В одном из их просторных, разделённых многочисленными перегородками подвалов размещалась штаб-квартира известной на всю страну радикальной партии, члены которой звали ее меж собой кратко и строго, почти по-военному — «бункер». Парни и девушки, и совсем юные — шестнадцати — и семнадцатилетние, и постарше — которым перевалило уже за двадцать, съезжались в него со всех концов России.
Кто только ни встречался в этом «бункере»: и выходцы из русской глубинки — светлолицые, задумчивые ребята с потаённой грустинкой в глазах, и плечистые, немногословные сибиряки, и обстоятельные, неспешные уральцы, и приблатнённые смоляне в неизменных спортивных шароварах, и грубоватые «качки» из шахтёрских посёлков, и неопрятные панки с цветастыми «ирокезами» на головах, и даже выбритые по-скинхедски юнцы с нарочито суровыми, арийскими лицами…

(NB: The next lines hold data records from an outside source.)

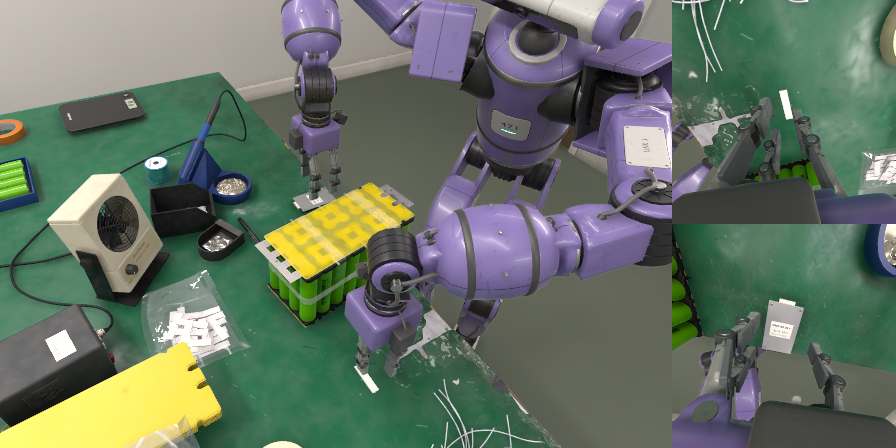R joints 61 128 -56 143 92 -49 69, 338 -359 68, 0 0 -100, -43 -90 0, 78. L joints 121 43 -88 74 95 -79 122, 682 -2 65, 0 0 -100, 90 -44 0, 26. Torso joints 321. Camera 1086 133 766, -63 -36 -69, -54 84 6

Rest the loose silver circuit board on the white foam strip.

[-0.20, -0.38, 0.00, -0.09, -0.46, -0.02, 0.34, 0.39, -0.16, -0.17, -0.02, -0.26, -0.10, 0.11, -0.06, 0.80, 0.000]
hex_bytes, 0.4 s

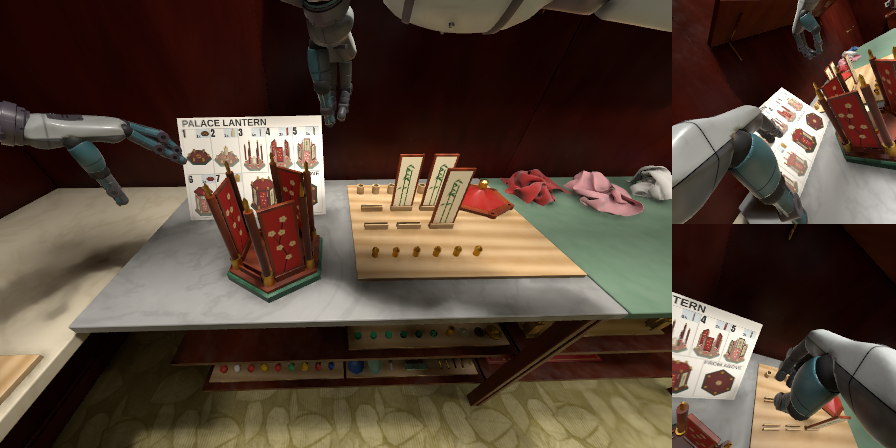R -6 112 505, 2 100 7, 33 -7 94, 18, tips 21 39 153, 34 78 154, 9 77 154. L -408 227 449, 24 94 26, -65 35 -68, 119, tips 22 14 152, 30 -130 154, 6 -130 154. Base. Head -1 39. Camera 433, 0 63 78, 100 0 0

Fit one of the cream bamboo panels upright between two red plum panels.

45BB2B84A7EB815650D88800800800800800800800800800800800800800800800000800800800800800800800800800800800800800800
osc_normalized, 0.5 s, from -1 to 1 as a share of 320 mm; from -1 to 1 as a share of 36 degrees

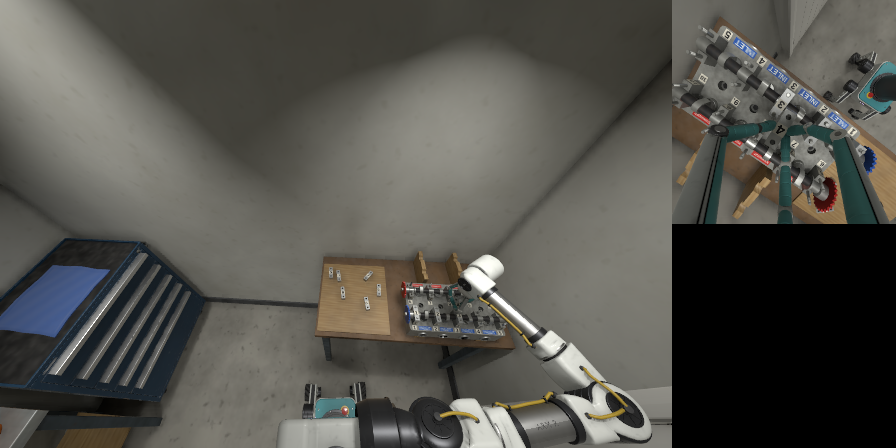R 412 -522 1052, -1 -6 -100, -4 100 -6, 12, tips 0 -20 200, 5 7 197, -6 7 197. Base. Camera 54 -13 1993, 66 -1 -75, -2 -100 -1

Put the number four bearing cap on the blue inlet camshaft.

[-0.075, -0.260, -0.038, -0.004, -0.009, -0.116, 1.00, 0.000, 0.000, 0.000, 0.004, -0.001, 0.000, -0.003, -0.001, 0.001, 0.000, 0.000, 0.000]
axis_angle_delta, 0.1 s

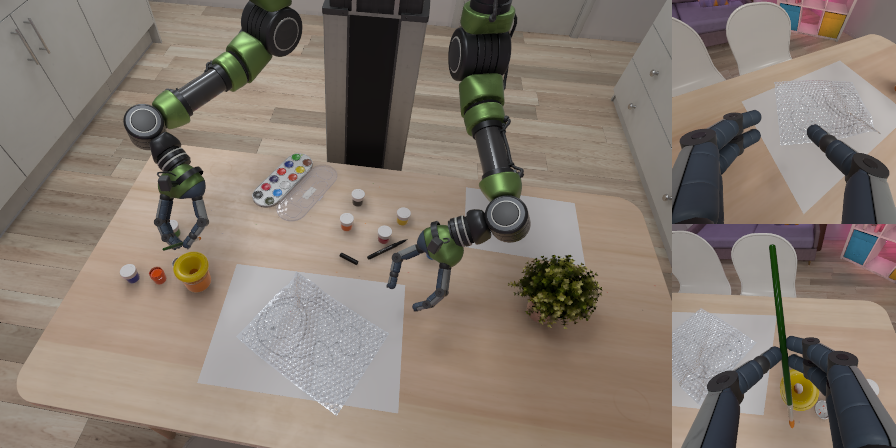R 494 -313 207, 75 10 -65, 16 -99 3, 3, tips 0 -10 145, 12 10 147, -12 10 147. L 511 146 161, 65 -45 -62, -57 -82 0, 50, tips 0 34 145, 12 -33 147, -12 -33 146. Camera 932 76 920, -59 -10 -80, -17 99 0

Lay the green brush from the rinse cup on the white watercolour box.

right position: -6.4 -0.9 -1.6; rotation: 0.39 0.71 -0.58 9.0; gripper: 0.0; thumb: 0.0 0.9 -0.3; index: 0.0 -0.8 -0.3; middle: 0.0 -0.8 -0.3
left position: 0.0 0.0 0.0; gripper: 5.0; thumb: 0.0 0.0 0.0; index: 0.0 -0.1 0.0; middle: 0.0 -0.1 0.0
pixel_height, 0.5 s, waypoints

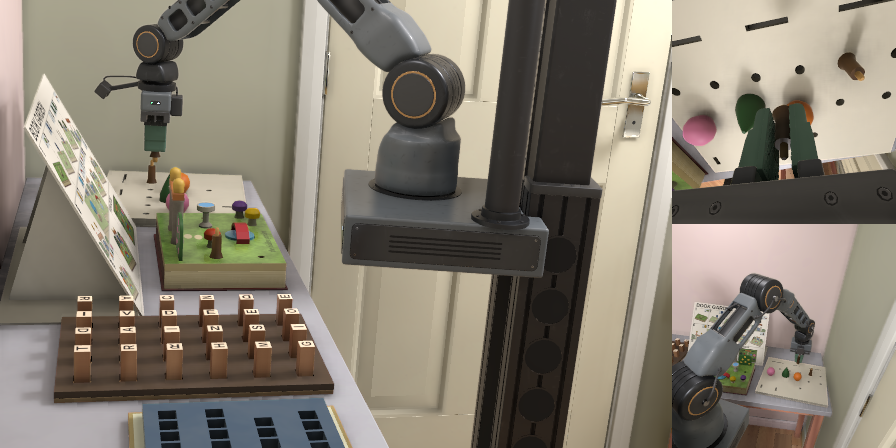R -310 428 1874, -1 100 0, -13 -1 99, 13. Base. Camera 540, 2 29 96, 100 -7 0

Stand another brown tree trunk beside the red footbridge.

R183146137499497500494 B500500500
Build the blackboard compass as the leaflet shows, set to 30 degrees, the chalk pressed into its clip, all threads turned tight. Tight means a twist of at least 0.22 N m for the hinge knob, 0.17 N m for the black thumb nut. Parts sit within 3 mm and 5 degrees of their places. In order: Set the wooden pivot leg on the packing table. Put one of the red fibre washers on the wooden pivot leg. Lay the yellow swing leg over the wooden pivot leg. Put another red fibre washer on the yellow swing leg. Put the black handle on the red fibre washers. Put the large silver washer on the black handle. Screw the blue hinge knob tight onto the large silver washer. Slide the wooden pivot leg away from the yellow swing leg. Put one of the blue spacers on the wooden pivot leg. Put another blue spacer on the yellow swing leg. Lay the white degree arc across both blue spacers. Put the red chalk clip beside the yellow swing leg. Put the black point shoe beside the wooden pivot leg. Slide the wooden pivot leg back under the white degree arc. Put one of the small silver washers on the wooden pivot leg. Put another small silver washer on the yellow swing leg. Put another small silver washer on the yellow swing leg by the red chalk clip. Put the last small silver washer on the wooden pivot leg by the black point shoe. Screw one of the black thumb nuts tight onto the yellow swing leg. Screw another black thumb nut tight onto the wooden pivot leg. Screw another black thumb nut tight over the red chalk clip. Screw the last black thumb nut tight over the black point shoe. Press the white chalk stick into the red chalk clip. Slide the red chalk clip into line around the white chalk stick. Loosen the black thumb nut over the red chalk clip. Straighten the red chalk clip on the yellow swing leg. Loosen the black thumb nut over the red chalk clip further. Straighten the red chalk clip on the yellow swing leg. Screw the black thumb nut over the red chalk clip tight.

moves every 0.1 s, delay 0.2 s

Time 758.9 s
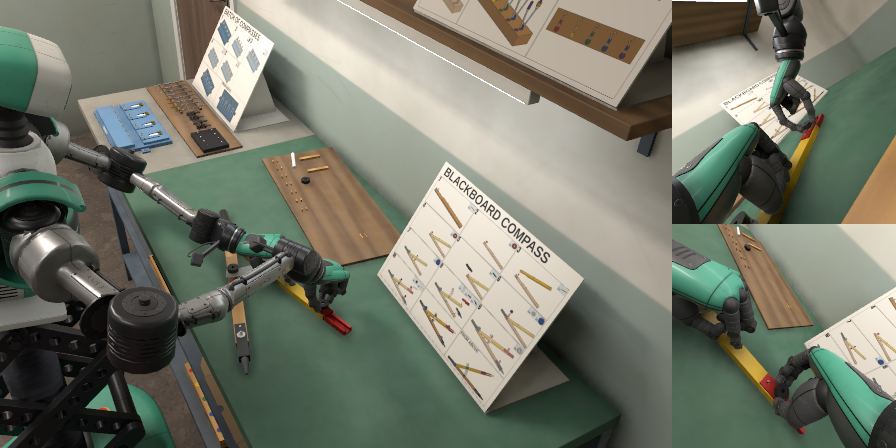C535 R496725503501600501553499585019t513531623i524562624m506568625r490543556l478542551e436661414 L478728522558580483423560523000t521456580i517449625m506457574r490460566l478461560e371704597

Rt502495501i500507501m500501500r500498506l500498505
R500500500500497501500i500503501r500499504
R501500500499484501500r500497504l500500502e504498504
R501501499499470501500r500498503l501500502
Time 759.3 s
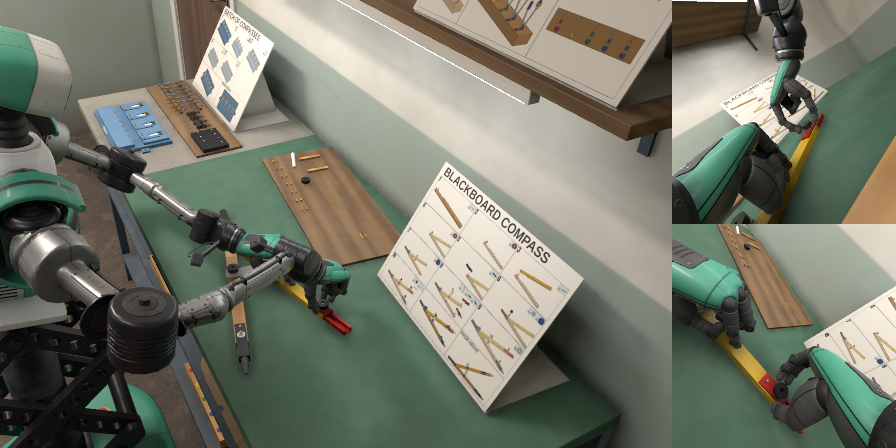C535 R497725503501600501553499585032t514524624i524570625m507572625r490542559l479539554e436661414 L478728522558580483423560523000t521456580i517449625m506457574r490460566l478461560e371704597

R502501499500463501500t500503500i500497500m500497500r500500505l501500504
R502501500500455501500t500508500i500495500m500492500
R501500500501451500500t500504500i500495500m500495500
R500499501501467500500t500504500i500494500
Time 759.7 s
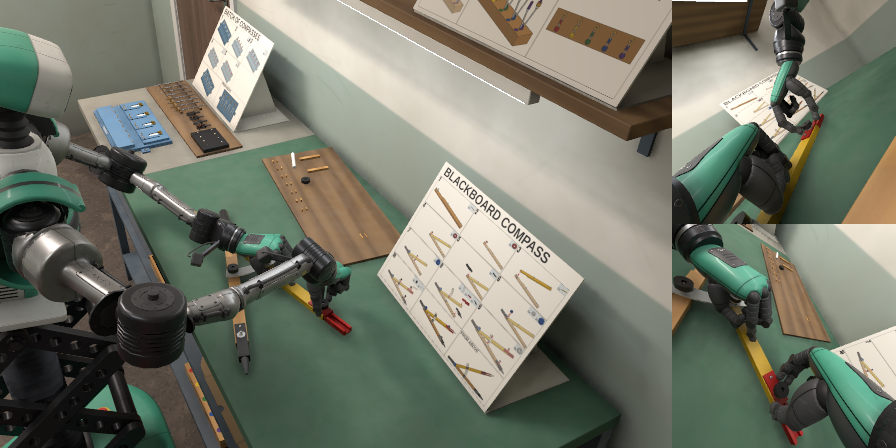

Эта несхожесть бросалась в глаза всякому, переступавшему порог «бункера» впервые. Истинных её причин, за исключением самих партийцев, не понимал тогда практически никто: ни зачастившие сюда в последнее время журналисты, ни даже видавшее виды политики, также начавшие присматриваться к обитателям штаба на Фрунзенской всё пристальнее, на свой, правда, сухой, прагматичный лад. Потому людям в партии оставалось лишь снисходительно посмеиваться, слыша в очередной раз всё те же наивные, по-дилетантски неуклюжие вопросы. Они не стремились лезть в споры, казавшиеся им совершенно бесплодными, кого-то в чём-то разубеждать. Но их непреклонная вера в собственную правоту поражала окружающих не меньше, чем странный, вызывающий вид.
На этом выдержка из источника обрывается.